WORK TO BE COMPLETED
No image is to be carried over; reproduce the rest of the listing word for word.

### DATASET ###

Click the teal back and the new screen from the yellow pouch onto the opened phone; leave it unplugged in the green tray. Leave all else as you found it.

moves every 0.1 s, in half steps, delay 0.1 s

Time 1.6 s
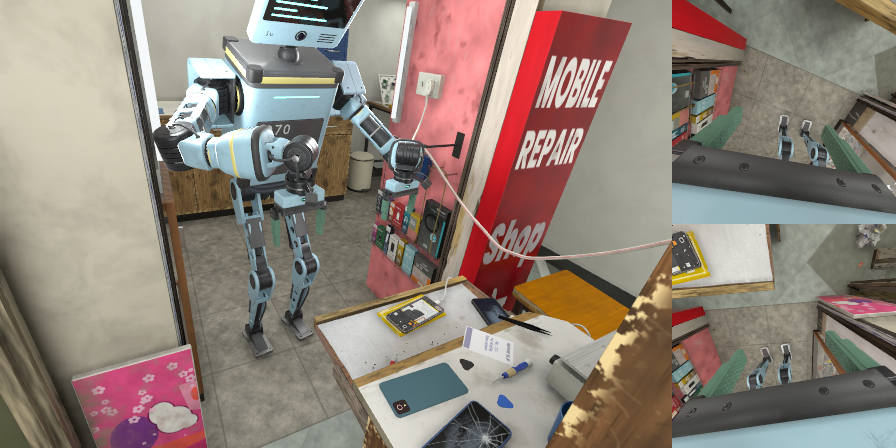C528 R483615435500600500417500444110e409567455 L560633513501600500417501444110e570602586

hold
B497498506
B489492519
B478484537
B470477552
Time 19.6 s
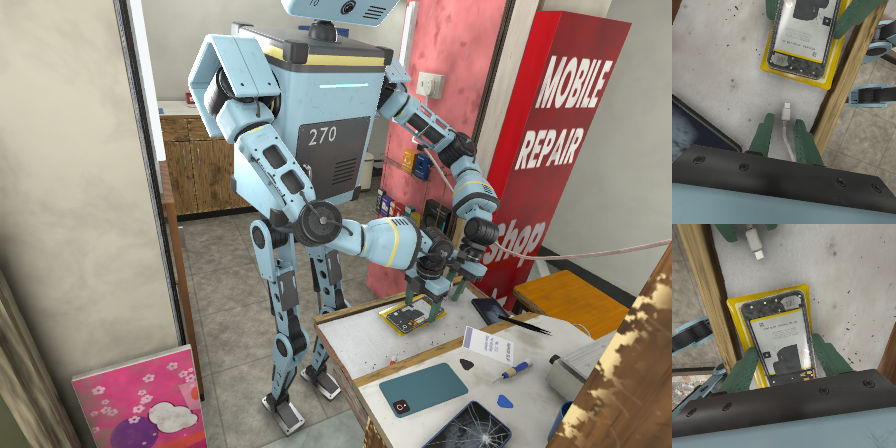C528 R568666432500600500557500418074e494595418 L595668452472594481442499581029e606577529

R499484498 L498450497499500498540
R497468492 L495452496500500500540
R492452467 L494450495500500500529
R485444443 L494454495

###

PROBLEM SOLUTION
Click the teal back and the new screen from the yellow pouch onto the opened phone; leave it unplugged in the green tray. Leave all else as you found it.

moves every 0.1 s, in half steps, delay 0.1 s

Time 1.6 s
C528 R483615435500600500417500444110e409567455 L560633513501600500417501444110e570602586

hold
B497498506
B489492519
B478484537
B470477552
Time 19.6 s
C528 R568666432500600500557500418074e494595418 L595668452472594481442499581029e606577529

R499484498 L498450497499500498540
R497468492 L495452496500500500540
R492452467 L494450495500500500529
R485444443 L494454495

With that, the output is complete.